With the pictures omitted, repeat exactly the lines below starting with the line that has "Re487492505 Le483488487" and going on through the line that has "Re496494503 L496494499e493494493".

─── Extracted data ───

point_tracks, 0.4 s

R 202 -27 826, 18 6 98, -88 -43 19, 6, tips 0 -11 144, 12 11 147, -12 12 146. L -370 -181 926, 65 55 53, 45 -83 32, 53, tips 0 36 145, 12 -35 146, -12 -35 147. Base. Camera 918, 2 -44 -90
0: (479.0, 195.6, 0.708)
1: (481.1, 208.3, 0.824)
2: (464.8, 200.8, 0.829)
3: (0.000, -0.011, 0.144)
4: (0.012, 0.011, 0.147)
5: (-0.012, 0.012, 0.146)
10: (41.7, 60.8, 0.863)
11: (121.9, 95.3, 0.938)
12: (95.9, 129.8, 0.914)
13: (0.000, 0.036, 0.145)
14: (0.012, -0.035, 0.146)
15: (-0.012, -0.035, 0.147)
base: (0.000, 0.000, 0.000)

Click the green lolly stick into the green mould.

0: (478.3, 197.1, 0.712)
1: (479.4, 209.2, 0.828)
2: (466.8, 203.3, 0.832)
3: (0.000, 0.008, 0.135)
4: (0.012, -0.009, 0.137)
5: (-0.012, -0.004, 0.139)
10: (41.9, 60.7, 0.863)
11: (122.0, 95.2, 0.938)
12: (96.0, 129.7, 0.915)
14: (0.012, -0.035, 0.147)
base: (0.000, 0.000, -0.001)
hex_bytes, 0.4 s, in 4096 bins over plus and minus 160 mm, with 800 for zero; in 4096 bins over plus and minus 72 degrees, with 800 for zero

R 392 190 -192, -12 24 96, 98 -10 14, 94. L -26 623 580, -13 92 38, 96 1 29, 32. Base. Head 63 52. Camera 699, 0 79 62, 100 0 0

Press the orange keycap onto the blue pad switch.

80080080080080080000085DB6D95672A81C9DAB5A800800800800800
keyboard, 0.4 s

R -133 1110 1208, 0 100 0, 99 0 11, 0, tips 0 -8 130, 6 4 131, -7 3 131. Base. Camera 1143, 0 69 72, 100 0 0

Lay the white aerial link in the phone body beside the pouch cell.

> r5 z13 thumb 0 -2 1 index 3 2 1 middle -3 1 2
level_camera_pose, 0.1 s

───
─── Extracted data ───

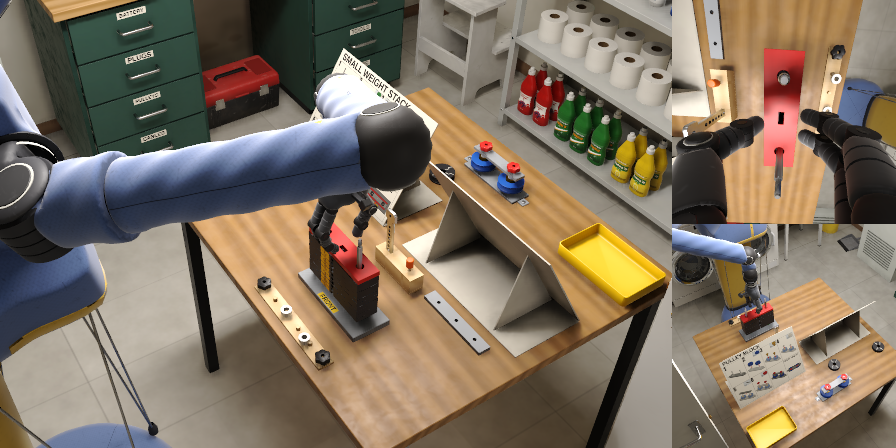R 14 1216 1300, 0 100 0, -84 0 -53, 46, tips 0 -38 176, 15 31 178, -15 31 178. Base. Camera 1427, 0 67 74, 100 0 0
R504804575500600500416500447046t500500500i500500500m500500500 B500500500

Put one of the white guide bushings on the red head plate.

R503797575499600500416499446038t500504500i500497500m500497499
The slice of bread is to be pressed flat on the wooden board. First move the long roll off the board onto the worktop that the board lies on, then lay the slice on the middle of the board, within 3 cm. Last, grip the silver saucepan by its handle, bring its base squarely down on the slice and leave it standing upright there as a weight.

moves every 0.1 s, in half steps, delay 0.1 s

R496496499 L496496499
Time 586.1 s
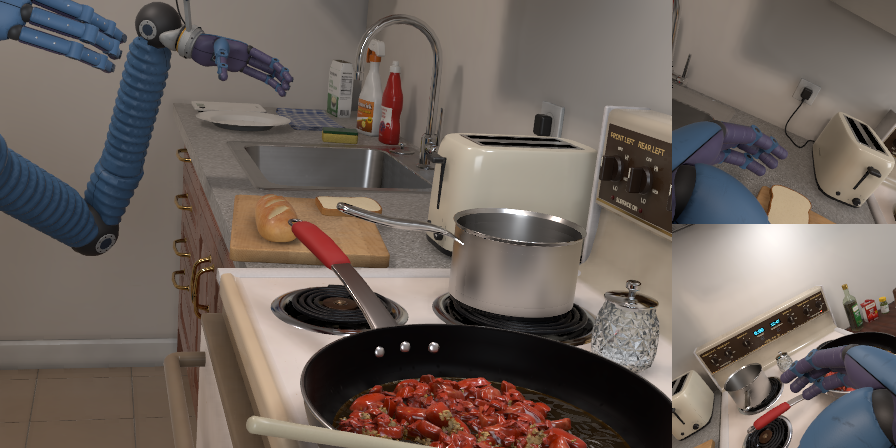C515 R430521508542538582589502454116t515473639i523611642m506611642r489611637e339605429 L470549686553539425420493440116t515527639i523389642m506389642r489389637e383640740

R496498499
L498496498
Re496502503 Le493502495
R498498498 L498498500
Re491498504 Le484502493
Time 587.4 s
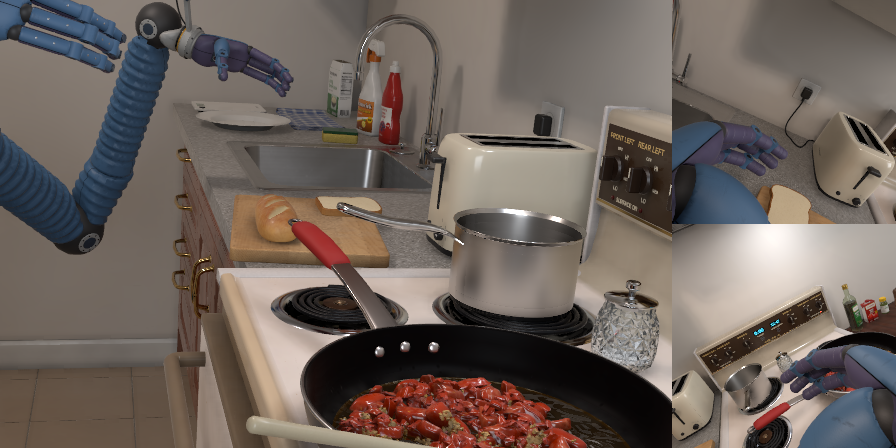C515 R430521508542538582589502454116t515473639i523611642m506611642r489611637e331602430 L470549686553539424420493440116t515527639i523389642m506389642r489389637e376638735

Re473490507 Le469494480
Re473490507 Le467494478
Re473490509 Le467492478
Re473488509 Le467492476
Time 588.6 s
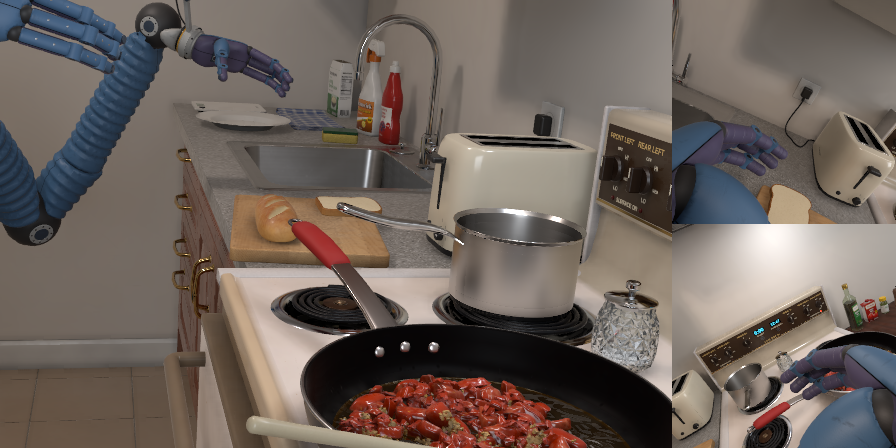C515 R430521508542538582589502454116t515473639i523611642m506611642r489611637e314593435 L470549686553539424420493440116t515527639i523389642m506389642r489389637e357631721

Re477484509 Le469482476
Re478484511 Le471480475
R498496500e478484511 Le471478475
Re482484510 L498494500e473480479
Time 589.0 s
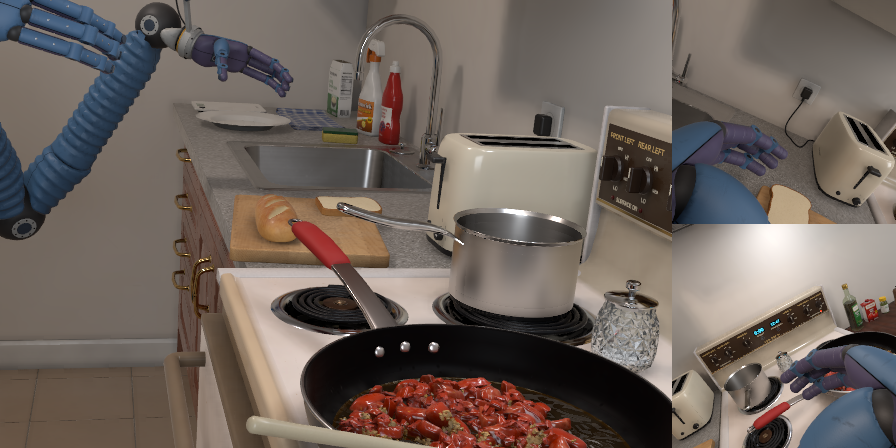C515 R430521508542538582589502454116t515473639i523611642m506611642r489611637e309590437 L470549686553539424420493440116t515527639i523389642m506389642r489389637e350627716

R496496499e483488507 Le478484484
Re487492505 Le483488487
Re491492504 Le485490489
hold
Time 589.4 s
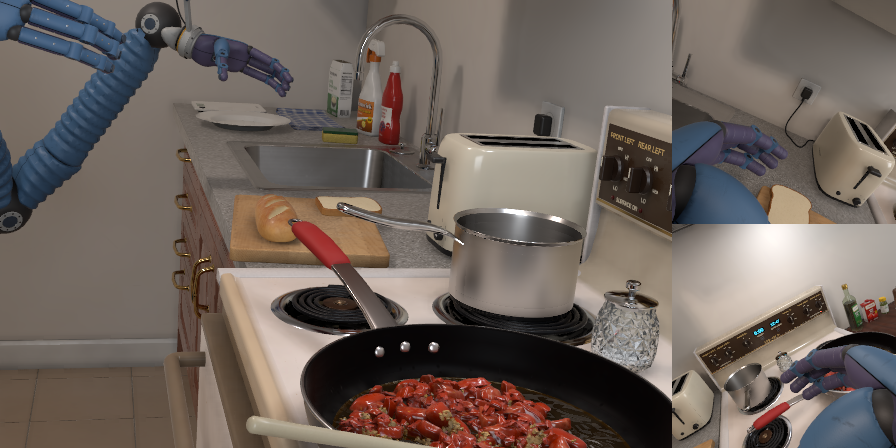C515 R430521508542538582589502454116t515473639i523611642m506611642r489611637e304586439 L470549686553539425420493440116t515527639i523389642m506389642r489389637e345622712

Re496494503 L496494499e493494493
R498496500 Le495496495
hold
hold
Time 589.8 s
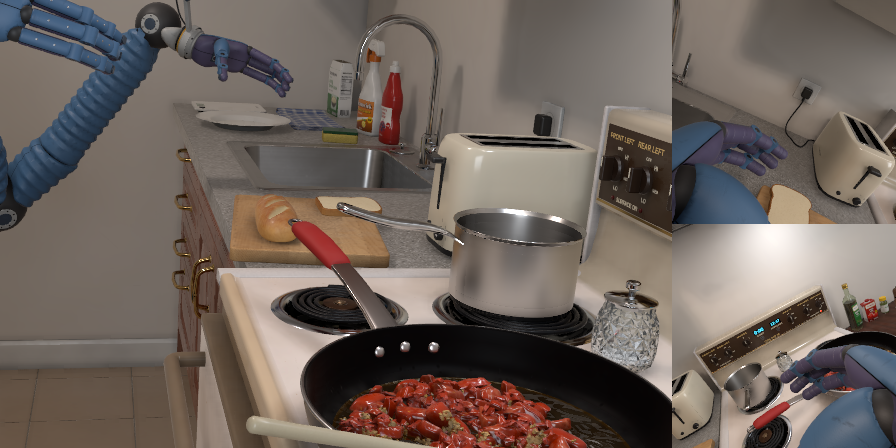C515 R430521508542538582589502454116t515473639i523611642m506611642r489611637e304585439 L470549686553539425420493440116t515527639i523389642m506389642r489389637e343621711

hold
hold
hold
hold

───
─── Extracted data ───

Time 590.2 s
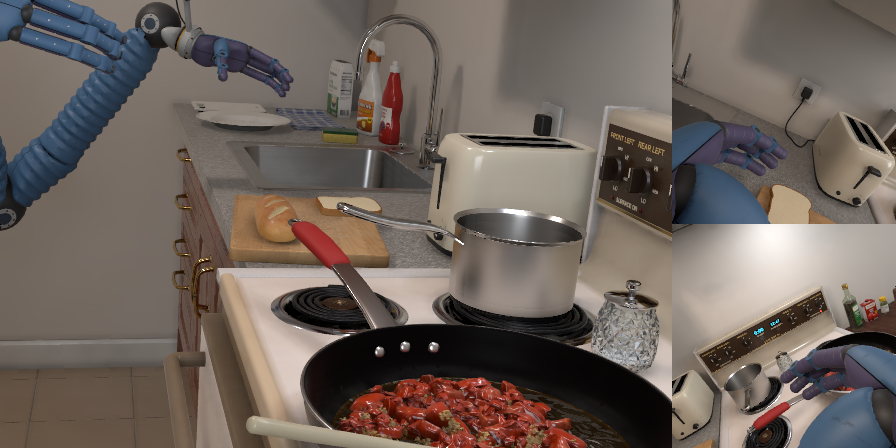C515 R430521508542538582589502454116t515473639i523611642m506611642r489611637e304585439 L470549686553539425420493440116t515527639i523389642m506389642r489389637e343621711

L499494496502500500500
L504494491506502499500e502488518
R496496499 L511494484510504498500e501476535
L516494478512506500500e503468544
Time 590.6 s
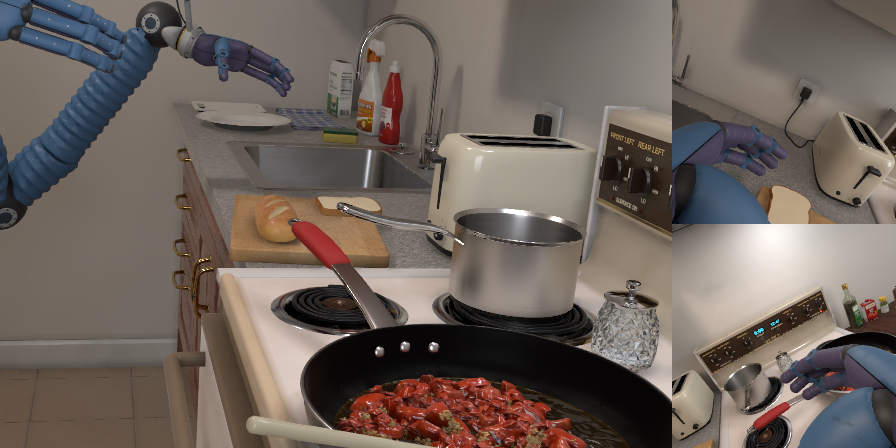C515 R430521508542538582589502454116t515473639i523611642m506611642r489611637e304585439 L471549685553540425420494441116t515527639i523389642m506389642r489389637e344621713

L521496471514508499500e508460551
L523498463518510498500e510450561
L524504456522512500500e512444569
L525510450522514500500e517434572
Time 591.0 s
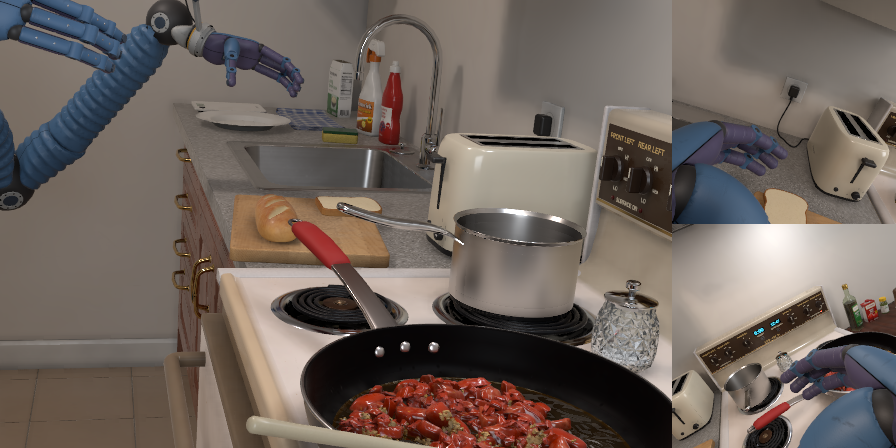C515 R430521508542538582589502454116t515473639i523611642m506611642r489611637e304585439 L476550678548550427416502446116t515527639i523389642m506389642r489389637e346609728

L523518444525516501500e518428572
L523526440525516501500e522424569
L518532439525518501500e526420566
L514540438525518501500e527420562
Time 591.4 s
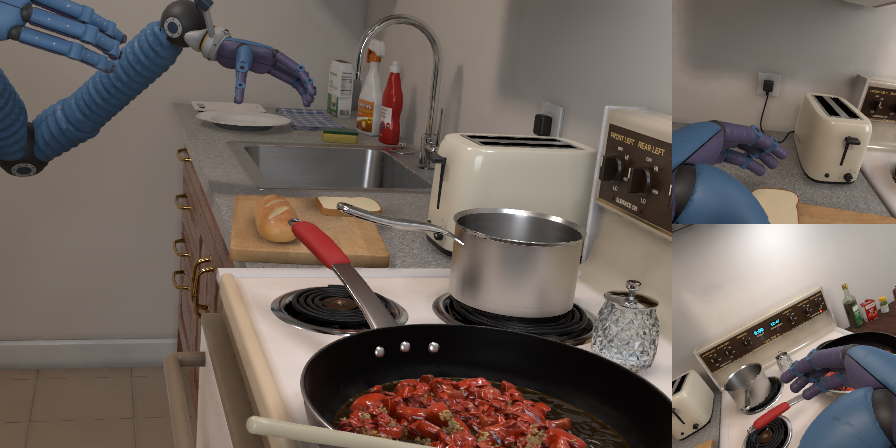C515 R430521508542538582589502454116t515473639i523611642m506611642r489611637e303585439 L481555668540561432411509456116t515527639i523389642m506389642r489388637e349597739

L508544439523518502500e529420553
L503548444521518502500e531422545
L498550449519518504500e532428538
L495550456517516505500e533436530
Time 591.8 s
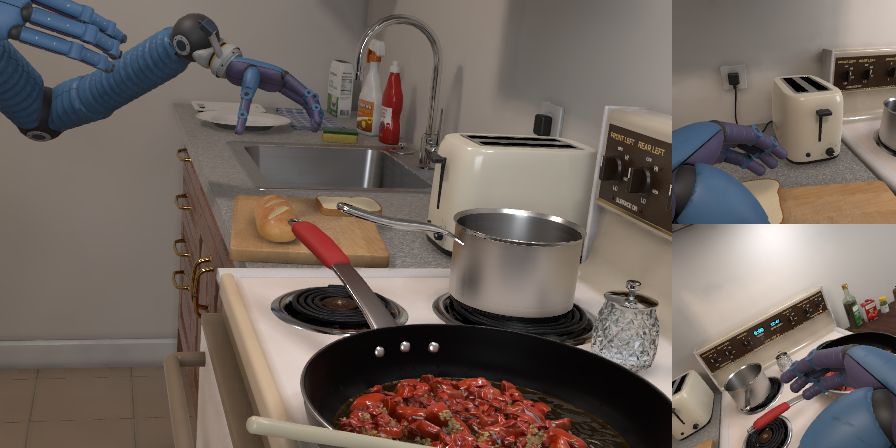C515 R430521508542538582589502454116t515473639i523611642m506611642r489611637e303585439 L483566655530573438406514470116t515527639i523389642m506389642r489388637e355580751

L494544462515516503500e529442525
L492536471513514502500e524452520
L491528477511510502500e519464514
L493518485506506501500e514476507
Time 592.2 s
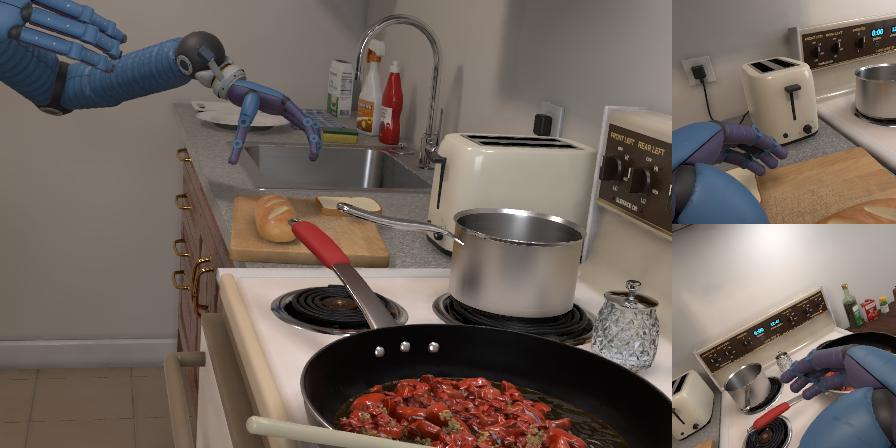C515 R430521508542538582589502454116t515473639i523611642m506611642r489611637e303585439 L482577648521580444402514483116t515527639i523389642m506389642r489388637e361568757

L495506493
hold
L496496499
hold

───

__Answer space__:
Re487492505 Le483488487
Re491492504 Le485490489
hold
Time 589.4 s
C515 R430521508542538582589502454116t515473639i523611642m506611642r489611637e304586439 L470549686553539425420493440116t515527639i523389642m506389642r489389637e345622712

Re496494503 L496494499e493494493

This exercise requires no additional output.